There's an insulating infinite cylinder of equal charge distribution at origin (density given- rho). Let's say it's radius is a. Then some radius outwards, there's another charged conducting cylindrical shell (given linear charge density- lambda) that encloses the original cylinder with some thickness. It's inner surface is at a distance (radius) b from the origin, and its outer surface c from the origin.

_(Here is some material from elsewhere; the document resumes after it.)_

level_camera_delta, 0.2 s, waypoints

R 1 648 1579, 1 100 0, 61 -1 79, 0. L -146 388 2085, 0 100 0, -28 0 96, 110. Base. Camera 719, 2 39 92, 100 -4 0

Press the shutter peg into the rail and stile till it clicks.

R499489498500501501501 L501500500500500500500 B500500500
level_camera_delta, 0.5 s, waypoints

I basically need to find V(c) - V(a), the pot. diff at surface of insulator, to outer surface of the shell.
Homework Equations
V(r) = V(r) - V(inf) = INT[E.dl] from inf to r.
E = lamda/ (2pi e0 r)
Area of circle: pi r^2
The Attempt at a Solution
So the potential specifically for inf. cylinders should be something like:
V(r) = lamda/ (2pi e0) INT[1/r dr] from inf to r.

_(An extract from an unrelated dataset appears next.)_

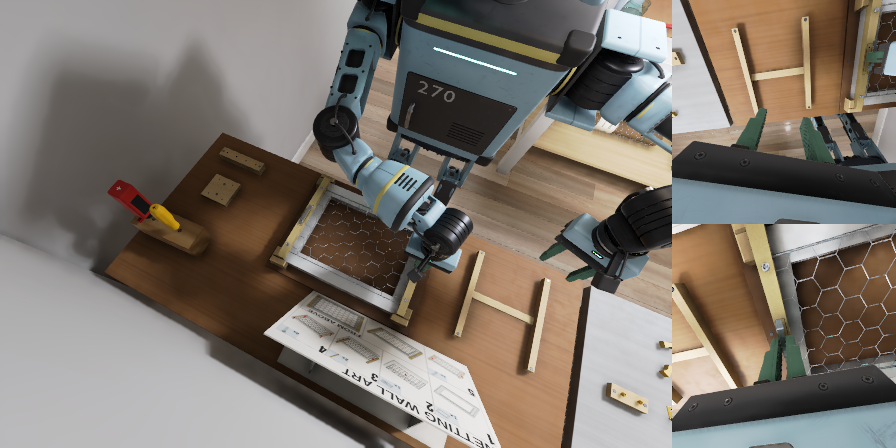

Since rho is useless, I'll have to change it into lambda, by multiplying rho by the area of the cross-sectional circle of the cylinder, (pi a^2). Then we can now view the insulating cylinder as a thin wire at the origin (along z-axis) with lambda = rho*pi*a^2.
to find V(c)-V(a), we must do multiple integrals.
for V(c),
INT[E.dl]<from inf to c>
for V(a),
INT[E.dl]<from inf to c> + INT[E.dl]<from c to b> + INT[E.dl]<from b to a>.

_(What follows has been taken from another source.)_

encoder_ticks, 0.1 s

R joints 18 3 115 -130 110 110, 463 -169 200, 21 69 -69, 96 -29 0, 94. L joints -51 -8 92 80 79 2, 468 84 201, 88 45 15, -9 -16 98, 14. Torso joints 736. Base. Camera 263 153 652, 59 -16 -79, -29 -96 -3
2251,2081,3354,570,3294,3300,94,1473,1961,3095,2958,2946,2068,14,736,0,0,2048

INT[E.dl]<from c to b> should be 0 because the E-filed within the conductor is 0.
so V(c)-V(a) = -INT[E.dl]<from b to a>.
= -lamda/ (2pi e0) INT[1/r dr] from b to a, where lambda as we found is rho*pi*a^2.
= -(rho*a^2)/(2 e0) * (ln(a)-ln(b))
...but apparently I'm wrong D: What did I do wrong, how should I have done it and why??